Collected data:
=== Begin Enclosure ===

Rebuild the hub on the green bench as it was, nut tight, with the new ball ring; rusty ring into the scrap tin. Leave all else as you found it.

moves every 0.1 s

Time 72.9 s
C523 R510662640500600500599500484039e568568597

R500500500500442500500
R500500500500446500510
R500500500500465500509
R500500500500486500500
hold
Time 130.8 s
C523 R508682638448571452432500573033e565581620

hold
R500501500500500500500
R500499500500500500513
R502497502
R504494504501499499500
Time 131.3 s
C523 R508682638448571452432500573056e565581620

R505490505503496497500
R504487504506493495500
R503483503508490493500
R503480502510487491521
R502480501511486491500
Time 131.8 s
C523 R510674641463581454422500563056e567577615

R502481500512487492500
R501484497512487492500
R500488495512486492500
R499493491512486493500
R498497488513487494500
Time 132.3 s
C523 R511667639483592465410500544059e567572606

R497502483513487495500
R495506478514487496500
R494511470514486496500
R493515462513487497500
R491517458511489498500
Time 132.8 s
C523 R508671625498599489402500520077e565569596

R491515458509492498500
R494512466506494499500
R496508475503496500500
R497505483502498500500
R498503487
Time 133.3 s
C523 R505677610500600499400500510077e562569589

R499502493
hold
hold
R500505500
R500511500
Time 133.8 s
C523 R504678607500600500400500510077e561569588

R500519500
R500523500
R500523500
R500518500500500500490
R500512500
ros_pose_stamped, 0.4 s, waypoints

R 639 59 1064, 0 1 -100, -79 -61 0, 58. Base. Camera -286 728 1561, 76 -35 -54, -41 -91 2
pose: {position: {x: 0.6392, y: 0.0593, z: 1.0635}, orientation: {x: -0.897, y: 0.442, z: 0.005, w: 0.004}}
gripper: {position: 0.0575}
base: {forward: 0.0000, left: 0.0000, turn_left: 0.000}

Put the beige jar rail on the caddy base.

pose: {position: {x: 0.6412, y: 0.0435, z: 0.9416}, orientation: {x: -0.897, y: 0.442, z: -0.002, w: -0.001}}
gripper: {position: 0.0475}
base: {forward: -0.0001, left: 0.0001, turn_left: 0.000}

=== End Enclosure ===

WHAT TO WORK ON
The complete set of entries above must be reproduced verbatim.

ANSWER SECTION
Rebuild the hub on the green bench as it was, nut tight, with the new ball ring; rusty ring into the scrap tin. Leave all else as you found it.

moves every 0.1 s

Time 72.9 s
C523 R510662640500600500599500484039e568568597

R500500500500442500500
R500500500500446500510
R500500500500465500509
R500500500500486500500
hold
Time 130.8 s
C523 R508682638448571452432500573033e565581620

hold
R500501500500500500500
R500499500500500500513
R502497502
R504494504501499499500
Time 131.3 s
C523 R508682638448571452432500573056e565581620

R505490505503496497500
R504487504506493495500
R503483503508490493500
R503480502510487491521
R502480501511486491500
Time 131.8 s
C523 R510674641463581454422500563056e567577615

R502481500512487492500
R501484497512487492500
R500488495512486492500
R499493491512486493500
R498497488513487494500
Time 132.3 s
C523 R511667639483592465410500544059e567572606

R497502483513487495500
R495506478514487496500
R494511470514486496500
R493515462513487497500
R491517458511489498500
Time 132.8 s
C523 R508671625498599489402500520077e565569596

R491515458509492498500
R494512466506494499500
R496508475503496500500
R497505483502498500500
R498503487
Time 133.3 s
C523 R505677610500600499400500510077e562569589

R499502493
hold
hold
R500505500
R500511500
Time 133.8 s
C523 R504678607500600500400500510077e561569588

R500519500
R500523500
R500523500
R500518500500500500490
R500512500
ros_pose_stamped, 0.4 s, waypoints

R 639 59 1064, 0 1 -100, -79 -61 0, 58. Base. Camera -286 728 1561, 76 -35 -54, -41 -91 2
pose: {position: {x: 0.6392, y: 0.0593, z: 1.0635}, orientation: {x: -0.897, y: 0.442, z: 0.005, w: 0.004}}
gripper: {position: 0.0575}
base: {forward: 0.0000, left: 0.0000, turn_left: 0.000}

Put the beige jar rail on the caddy base.

pose: {position: {x: 0.6412, y: 0.0435, z: 0.9416}, orientation: {x: -0.897, y: 0.442, z: -0.002, w: -0.001}}
gripper: {position: 0.0475}
base: {forward: -0.0001, left: 0.0001, turn_left: 0.000}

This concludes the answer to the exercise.